The Business Pressure Businesses face mounting pressure to adopt AI technologies to accelerate customer turnaround times, reduce operational costs, and respond to growing demand from customers and stakeholders.

However, this adoption is often hindered by data privacy policies that prohibit uploading sensitive documents to cloud services, restrictive usage limits and rate-limiting on platforms like ChatGPT and Claude, and capabilities that simply don’t match real-world business needs—such as the inability to process large document collections or maintain context across multiple files that are essential for comprehensive business analysis.
Enter Archivist
  • 100% Local Operation: Built to run entirely within your business environment, ensuring private documents never leave your secure perimeter
  • No Usage Limits: Operate without rate-limiting or usage restrictions that cause business delays—process as many documents and queries as needed, when you need them
  • No Subscription Fees: No cost to use the fully functional base version. A paid license enables users to upload and use more newer and more powerful AI models as they are released.
  • Advanced Document Management: Purpose-built capabilities that major cloud AI providers lack:
  • Convert business documents into AI-ready formats
  • Store documents in a persistent vector database for instant, ongoing retrieval
  • Advanced metadata operations provide granular control over file organization, enabling users to create project-specific groups, manage case files, organize course materials, and more
  • Precise citations and traceability to source documents ensure all generated outputs can be validated for accuracy
  • Data-export capabilities prevent vendor lock-in by preparing data for use with other AI platforms

Powered by IBM AI for Business

IBM has emerged as a leader in open-sourcing cutting-edge AI technologies specifically designed for business applications, releasing powerful tools that enterprises can deploy securely within their own infrastructure.
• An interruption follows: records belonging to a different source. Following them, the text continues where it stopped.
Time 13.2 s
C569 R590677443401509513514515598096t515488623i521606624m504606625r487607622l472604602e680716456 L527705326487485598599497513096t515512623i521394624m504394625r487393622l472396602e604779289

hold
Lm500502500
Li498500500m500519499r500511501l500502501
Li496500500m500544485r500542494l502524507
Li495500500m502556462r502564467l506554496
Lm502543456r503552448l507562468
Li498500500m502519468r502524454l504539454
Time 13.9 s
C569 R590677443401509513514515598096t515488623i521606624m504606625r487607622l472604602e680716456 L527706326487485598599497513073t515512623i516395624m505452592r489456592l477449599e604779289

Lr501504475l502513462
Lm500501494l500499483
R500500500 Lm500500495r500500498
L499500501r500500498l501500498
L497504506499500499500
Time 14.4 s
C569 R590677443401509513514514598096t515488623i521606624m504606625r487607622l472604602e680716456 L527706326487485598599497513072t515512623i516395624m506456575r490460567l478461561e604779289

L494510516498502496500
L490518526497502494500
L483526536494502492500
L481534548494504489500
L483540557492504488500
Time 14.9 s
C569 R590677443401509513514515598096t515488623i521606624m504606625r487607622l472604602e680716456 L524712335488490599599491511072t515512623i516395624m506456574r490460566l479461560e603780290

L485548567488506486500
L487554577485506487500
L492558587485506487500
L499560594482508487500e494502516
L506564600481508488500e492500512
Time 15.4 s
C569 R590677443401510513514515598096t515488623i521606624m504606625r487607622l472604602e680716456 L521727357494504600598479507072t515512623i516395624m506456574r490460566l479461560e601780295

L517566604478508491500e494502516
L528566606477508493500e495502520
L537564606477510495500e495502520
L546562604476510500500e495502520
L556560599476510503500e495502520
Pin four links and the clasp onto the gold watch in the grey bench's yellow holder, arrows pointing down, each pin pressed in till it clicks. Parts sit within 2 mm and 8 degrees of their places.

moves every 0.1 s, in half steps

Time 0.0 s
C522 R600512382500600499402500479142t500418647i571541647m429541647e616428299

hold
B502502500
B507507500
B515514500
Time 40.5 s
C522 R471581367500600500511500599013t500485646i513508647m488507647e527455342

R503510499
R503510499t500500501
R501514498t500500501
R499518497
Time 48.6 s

IBM has leveraged their unimaginable access to business documents and paperwork to train AI models for various business-related use cases.

At Integral, we recognized the opportunity to demonstrate our expertise by integrating these separate IBM technologies into a cohesive, user-friendly application that unlocks their advanced capabilities and showcases the potential of combining best-in-class open source components into practical business solutions.
Granite We selected the IBM Granite 3.2-2B model as the base model for Archivist for several reasons:
  • Laptop-Ready Performance: At just 2 billion parameters, Granite 3.2 runs efficiently on standard business laptops without requiring specialized hardware or cloud resources
  • Enterprise-Grade Responses: Delivers professional, business-appropriate outputs while maintaining the accuracy and detail required for serious business applications
  • Instruct Architecture: Specifically fine-tuned to follow detailed instructions and respond to complex prompts, making it ideal for understanding and executing the nuanced queries typical in business document retrieval scenarios
  • Optimized for RAG: Built with advanced prompting capabilities designed specifically for Retrieval Augmented Generation applications, allowing it to seamlessly integrate retrieved document context with generated responses (perfect for Archivist)
  • Chain-of-Thought Reasoning: Enables the model to break down complex questions step-by-step, providing more accurate and explainable answers when working with business documents
  • Extensive Context Window: 128K token context length allows processing of large documents or multiple document sections simultaneously, maintaining coherence across lengthy business materials
Our value-add to the IBM Granite model with Archivist is that we created a user-friendly interface for users to toggle between response modes (standard, RAG, chain of thought), response lengths, and RAG response styles – all through the use of simple radio buttons in the UI. This empowers non-technical business users to unlock these advanced features without having to know anything about special prompt tokens.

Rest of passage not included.